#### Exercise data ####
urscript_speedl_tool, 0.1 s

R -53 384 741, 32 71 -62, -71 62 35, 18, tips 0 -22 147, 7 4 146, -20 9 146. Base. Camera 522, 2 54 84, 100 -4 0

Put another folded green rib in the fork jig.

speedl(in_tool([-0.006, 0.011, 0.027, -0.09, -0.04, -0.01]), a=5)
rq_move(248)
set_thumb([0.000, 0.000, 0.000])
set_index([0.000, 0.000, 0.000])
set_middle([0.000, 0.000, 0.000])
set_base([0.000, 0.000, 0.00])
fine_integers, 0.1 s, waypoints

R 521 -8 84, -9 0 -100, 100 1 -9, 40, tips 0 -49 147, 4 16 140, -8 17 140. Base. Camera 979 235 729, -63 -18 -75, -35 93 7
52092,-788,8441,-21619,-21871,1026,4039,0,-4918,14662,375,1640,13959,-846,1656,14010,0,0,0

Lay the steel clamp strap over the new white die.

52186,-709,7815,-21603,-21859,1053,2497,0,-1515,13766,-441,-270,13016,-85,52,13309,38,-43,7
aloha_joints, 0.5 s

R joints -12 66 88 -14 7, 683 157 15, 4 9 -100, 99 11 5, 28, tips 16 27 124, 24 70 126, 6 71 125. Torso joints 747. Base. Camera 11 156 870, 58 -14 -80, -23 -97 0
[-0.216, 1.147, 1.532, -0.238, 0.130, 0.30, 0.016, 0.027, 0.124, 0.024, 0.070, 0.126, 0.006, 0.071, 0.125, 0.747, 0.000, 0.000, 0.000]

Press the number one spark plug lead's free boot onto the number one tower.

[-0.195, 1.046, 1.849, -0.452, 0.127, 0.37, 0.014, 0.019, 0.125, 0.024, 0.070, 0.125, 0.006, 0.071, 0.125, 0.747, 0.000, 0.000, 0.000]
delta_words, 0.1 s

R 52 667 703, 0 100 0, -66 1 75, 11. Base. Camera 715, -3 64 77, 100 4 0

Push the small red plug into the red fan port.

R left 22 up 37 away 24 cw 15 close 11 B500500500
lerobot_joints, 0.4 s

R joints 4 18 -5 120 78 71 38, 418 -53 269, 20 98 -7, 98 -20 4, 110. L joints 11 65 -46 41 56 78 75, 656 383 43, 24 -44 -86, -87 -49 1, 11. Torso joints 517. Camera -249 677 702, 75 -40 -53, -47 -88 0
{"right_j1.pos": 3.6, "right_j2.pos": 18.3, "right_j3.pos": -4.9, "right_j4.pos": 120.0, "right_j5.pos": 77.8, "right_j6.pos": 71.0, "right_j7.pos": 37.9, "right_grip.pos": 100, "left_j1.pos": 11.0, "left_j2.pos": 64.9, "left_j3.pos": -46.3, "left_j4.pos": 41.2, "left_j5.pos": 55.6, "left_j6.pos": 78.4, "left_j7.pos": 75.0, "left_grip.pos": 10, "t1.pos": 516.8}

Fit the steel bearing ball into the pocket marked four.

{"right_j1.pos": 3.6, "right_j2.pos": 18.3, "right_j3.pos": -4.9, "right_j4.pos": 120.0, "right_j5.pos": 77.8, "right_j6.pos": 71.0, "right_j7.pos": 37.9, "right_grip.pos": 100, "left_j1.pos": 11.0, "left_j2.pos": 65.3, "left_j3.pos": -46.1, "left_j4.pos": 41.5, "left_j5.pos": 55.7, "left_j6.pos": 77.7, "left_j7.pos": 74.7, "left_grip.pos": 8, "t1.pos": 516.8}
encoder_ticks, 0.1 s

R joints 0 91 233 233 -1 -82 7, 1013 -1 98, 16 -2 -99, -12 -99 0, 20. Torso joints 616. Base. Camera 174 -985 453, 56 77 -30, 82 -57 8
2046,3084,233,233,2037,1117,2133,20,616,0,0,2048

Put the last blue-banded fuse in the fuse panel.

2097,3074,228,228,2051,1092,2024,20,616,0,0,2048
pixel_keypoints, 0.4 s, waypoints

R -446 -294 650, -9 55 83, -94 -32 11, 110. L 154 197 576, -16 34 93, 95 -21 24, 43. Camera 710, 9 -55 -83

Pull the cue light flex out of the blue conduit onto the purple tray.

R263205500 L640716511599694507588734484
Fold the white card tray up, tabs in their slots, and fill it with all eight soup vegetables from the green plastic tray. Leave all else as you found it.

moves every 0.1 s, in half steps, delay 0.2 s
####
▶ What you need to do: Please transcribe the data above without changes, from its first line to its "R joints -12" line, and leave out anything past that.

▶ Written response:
urscript_speedl_tool, 0.1 s

R -53 384 741, 32 71 -62, -71 62 35, 18, tips 0 -22 147, 7 4 146, -20 9 146. Base. Camera 522, 2 54 84, 100 -4 0

Put another folded green rib in the fork jig.

speedl(in_tool([-0.006, 0.011, 0.027, -0.09, -0.04, -0.01]), a=5)
rq_move(248)
set_thumb([0.000, 0.000, 0.000])
set_index([0.000, 0.000, 0.000])
set_middle([0.000, 0.000, 0.000])
set_base([0.000, 0.000, 0.00])
fine_integers, 0.1 s, waypoints

R 521 -8 84, -9 0 -100, 100 1 -9, 40, tips 0 -49 147, 4 16 140, -8 17 140. Base. Camera 979 235 729, -63 -18 -75, -35 93 7
52092,-788,8441,-21619,-21871,1026,4039,0,-4918,14662,375,1640,13959,-846,1656,14010,0,0,0

Lay the steel clamp strap over the new white die.

52186,-709,7815,-21603,-21859,1053,2497,0,-1515,13766,-441,-270,13016,-85,52,13309,38,-43,7
aloha_joints, 0.5 s

R joints -12 66 88 -14 7, 683 157 15, 4 9 -100, 99 11 5, 28, tips 16 27 124, 24 70 126, 6 71 125. Torso joints 747. Base. Camera 11 156 870, 58 -14 -80, -23 -97 0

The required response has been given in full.